This Act introduced the ability to "capitalise" the Family Benefit — which allowed families to take the entire amount which would be payable for a child, until age 16, as a lump sum, provided they were using it to buy a first home.
At $6 per week, the capitalised amount payable for a child from birth to 16 would be $4992 — although the legislation limited the capital sum to $4000 per family. This was still a substantial amount in 1964 — and would represent $86,000 in today's dollars.
Tens of thousands of Kiwi families took up this option to use the Family Benefit to buy their first home — including my mother and father who built a home in the new suburb of Pirimai, in Napier, in 1970.
According to my Mum it cost the princely sum of around $15,000 ($250,000 in 2019). Given I came from a family of seven kids we easily qualified for the full $4000 contribution. This represented 26 per cent of the total purchase price and was, according to my mum, the difference between buying and not buying a home.
The Family Benefit (and the ability to capitalise it) continued through until 1986, at which time it was replaced by the Family Support Scheme (now known as "Working for Families") by the Lange Labour Government.
This new policy targeted support to those who actually needed it rather than paying it universally, regardless of need — but this "means testing" element of the policy also meant that a family's circumstances could change and they may not qualify in any given year.
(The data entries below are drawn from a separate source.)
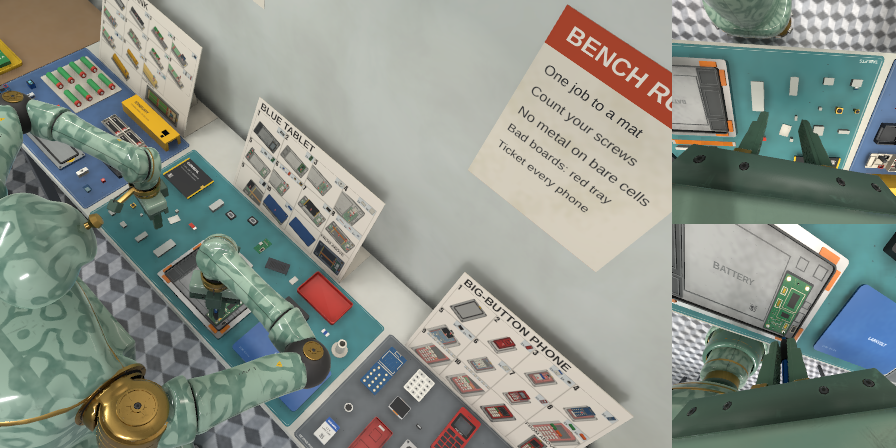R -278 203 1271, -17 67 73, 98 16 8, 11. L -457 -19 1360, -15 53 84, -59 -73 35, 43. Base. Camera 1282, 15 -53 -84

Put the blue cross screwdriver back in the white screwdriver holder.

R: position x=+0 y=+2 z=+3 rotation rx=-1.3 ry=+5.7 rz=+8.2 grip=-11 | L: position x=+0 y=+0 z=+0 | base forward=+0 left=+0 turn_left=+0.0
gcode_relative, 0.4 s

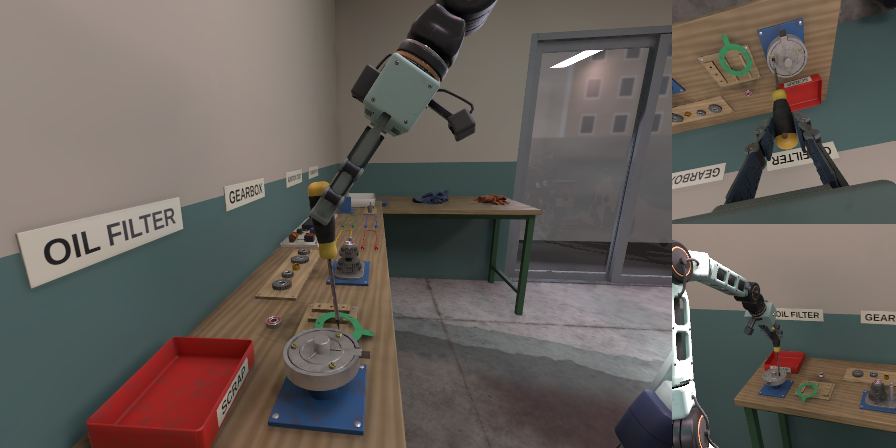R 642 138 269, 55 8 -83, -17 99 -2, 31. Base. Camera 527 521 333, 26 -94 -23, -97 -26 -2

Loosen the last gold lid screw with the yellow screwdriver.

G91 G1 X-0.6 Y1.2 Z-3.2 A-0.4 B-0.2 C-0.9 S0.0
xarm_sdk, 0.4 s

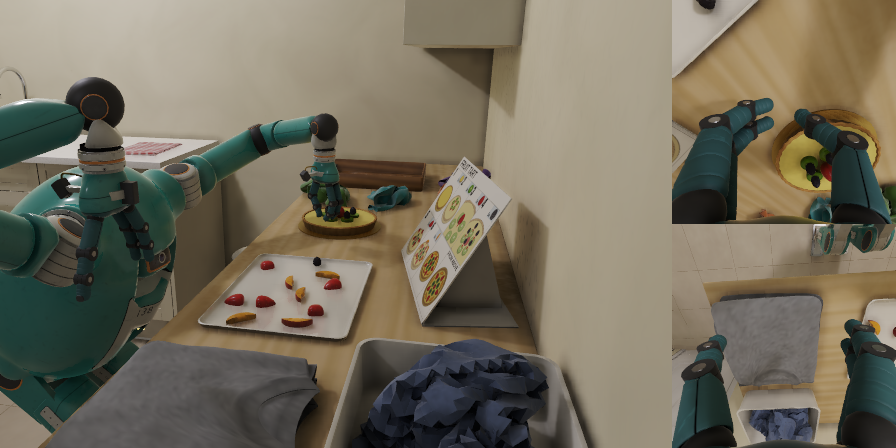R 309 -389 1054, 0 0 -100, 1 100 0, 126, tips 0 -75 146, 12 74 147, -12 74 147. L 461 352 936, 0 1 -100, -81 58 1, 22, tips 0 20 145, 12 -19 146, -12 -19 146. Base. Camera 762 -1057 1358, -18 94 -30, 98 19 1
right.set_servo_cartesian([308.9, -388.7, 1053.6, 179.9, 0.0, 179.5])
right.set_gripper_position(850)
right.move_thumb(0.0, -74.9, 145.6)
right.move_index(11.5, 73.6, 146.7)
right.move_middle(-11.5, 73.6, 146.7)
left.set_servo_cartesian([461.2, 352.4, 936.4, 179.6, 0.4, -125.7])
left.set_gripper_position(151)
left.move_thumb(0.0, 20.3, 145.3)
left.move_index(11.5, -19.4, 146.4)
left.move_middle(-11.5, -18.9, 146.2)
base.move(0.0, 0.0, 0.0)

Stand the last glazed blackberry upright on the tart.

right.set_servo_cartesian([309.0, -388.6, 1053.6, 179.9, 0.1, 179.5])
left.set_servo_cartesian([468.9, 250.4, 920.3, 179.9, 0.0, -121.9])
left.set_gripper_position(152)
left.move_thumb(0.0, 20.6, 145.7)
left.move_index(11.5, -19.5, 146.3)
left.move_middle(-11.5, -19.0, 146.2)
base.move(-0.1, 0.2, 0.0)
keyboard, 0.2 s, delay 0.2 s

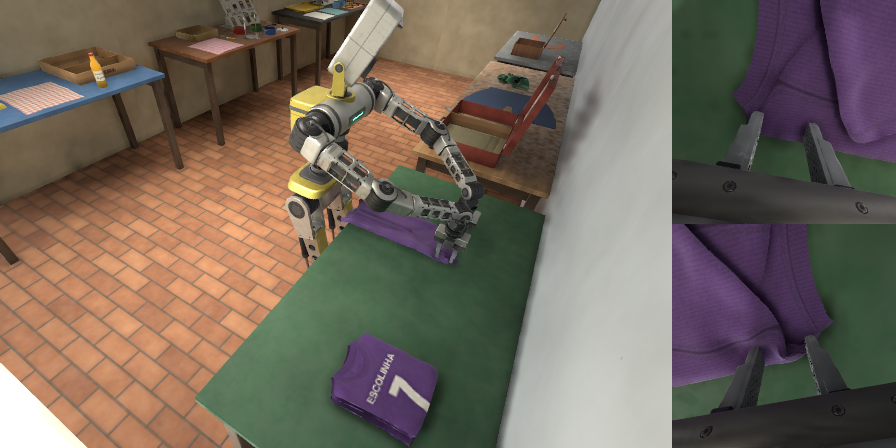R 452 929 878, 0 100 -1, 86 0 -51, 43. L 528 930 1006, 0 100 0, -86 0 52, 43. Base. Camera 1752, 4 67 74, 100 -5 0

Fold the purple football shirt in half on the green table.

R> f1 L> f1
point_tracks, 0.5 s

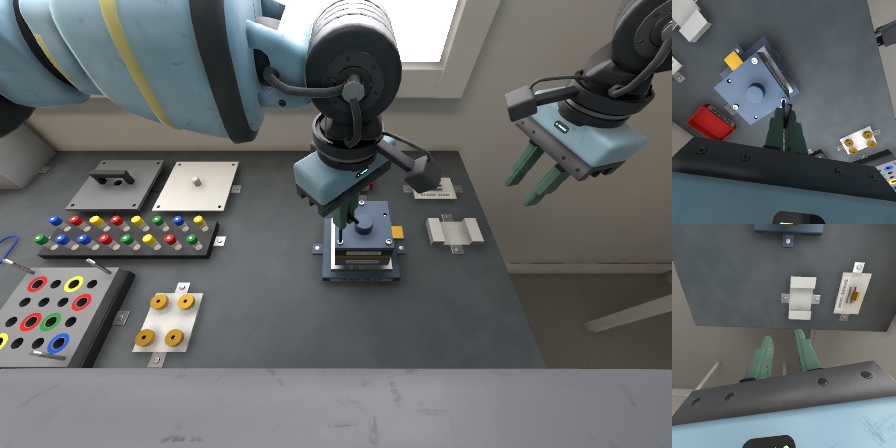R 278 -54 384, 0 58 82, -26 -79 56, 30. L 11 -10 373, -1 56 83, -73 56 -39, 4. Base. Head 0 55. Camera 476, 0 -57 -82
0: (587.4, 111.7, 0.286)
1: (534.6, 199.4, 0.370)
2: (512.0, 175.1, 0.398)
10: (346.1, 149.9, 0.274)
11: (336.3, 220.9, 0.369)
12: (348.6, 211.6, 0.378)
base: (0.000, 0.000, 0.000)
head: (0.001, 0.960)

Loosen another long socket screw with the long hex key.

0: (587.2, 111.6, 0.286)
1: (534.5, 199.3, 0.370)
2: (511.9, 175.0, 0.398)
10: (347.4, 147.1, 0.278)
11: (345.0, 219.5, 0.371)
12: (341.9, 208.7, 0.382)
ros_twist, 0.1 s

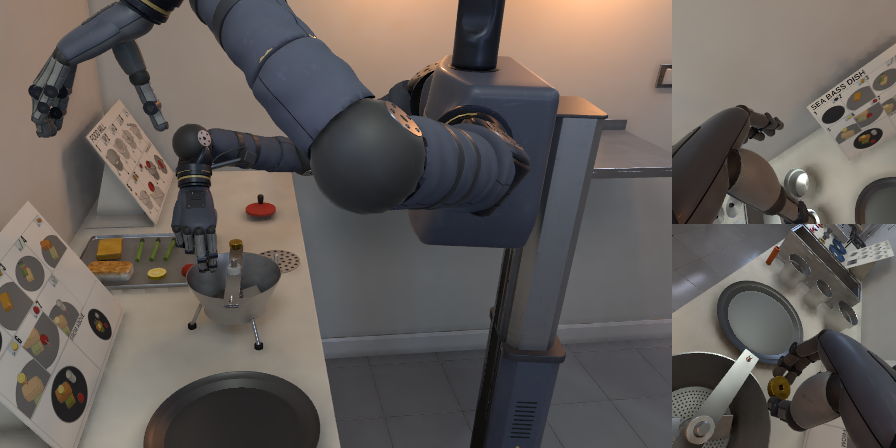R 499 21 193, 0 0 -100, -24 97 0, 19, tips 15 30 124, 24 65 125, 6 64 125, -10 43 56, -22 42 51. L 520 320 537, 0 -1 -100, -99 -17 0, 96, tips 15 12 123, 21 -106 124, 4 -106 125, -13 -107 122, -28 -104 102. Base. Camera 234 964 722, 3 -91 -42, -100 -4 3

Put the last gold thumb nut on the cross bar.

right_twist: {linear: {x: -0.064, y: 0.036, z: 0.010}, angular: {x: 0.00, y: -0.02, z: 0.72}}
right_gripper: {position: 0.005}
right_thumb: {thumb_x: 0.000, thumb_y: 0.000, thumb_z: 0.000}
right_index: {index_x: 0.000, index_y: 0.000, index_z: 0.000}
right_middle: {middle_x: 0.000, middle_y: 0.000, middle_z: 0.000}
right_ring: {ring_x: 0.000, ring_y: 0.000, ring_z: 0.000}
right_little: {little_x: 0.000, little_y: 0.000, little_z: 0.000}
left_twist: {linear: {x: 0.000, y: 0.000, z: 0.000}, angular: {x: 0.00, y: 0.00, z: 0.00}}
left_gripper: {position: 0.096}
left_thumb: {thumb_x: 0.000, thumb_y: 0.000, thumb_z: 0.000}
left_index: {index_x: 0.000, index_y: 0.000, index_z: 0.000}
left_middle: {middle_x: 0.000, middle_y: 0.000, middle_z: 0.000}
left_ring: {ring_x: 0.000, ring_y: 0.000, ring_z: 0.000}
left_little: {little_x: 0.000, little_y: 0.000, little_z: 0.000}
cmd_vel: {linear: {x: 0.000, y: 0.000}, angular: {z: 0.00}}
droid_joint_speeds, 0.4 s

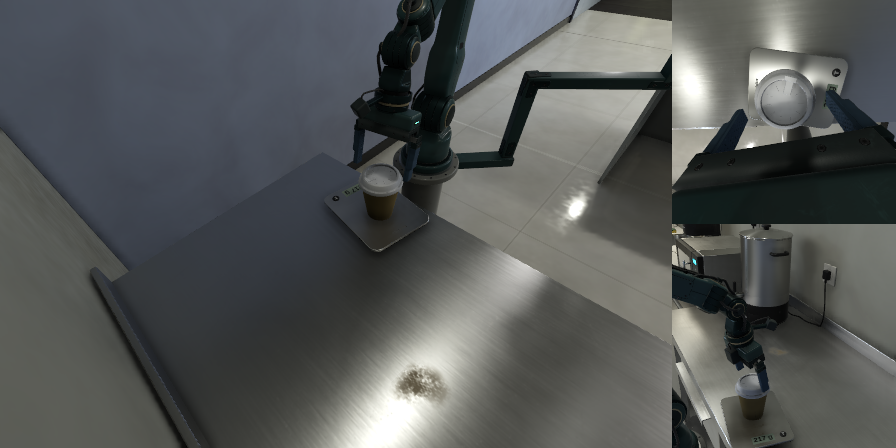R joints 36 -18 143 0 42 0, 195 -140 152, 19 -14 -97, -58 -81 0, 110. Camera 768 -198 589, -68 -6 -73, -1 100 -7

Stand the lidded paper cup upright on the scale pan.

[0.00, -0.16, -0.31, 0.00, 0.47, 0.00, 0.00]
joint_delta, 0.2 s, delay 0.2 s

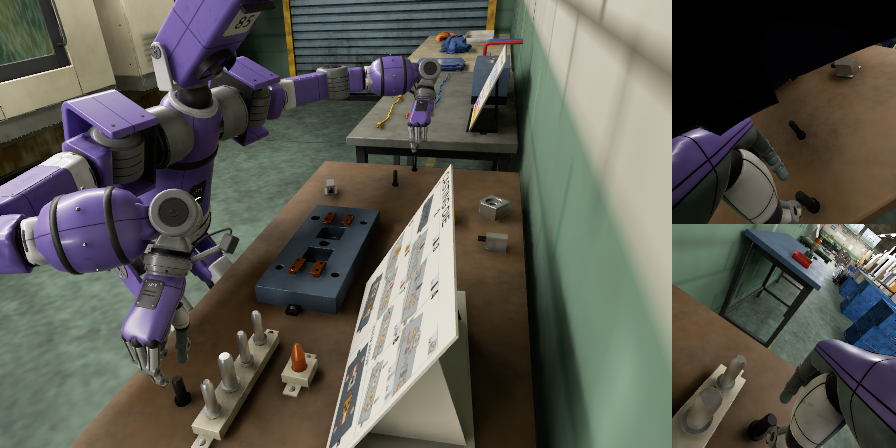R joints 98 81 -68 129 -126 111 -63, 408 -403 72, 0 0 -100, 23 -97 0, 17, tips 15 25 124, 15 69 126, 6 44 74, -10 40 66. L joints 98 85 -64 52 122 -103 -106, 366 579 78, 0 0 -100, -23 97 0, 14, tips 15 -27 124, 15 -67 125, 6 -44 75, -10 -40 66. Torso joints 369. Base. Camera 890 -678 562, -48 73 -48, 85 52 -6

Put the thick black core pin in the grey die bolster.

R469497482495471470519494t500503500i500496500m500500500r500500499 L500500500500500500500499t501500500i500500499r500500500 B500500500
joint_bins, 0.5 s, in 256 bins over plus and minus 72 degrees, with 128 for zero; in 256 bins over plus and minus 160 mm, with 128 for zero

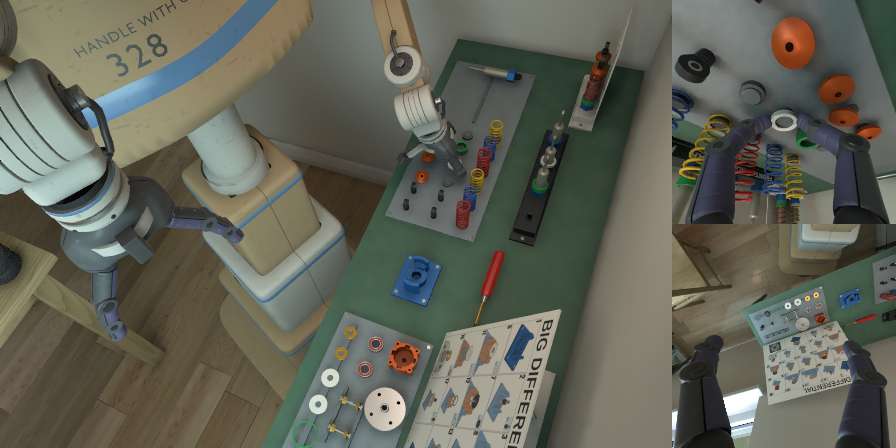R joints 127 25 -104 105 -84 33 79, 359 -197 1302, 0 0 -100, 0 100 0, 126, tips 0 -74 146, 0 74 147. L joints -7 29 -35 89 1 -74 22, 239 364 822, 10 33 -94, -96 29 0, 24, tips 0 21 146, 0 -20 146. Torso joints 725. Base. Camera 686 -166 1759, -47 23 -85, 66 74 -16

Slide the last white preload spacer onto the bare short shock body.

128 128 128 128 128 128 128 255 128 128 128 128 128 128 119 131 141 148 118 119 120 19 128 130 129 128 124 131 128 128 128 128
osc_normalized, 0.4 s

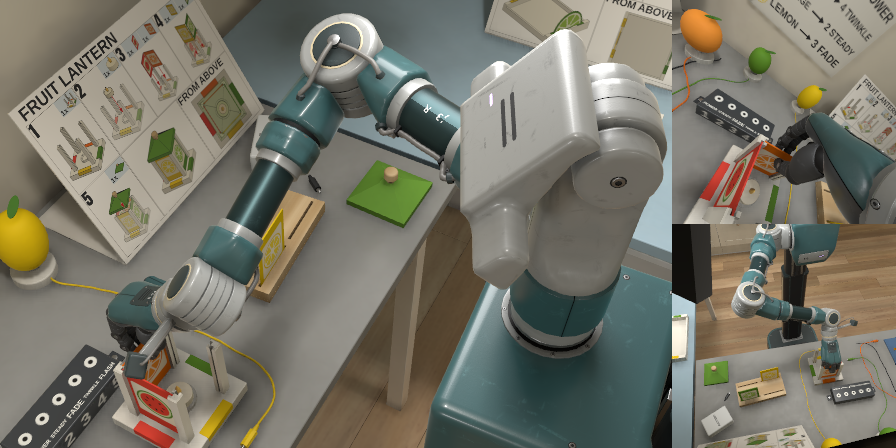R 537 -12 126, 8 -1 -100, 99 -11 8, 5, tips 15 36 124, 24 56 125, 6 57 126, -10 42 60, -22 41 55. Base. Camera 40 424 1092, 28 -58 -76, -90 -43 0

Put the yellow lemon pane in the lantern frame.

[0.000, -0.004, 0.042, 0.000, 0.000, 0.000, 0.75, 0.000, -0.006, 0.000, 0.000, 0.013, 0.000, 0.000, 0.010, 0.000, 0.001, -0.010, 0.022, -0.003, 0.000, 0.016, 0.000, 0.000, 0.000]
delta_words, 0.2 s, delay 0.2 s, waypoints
Because of this, capitalisation was no longer viable, since a family could not be guaranteed to qualify for the programme throughout the life of a child.
Is it a coincidence that our rate of home ownership peaked just five years later, in 1991?
Probably not.
But how could we replicate the success of Family Benefit capitalisation without a return to the crude, clumsy and costly downsides of universal benefits?
One option might be to allow families to capitalise Family Support Tax Credit payments on the proviso they would be required to repay a portion of this amount in any year in which they did not qualify.
The numbers to provide an example are difficult to calculate as payments are tailored to individual family circumstances — but if the capitalised sum was set to a maximum of $50,000 and was claimed for the full qualification period of 18 years for a family with one child — that family would be required to repay up to $2700 in any year in they did not qualify, or in which their entitlement was reduced.
Since Family Support is now managed by IRD this would be relatively straightforward to monitor and manage.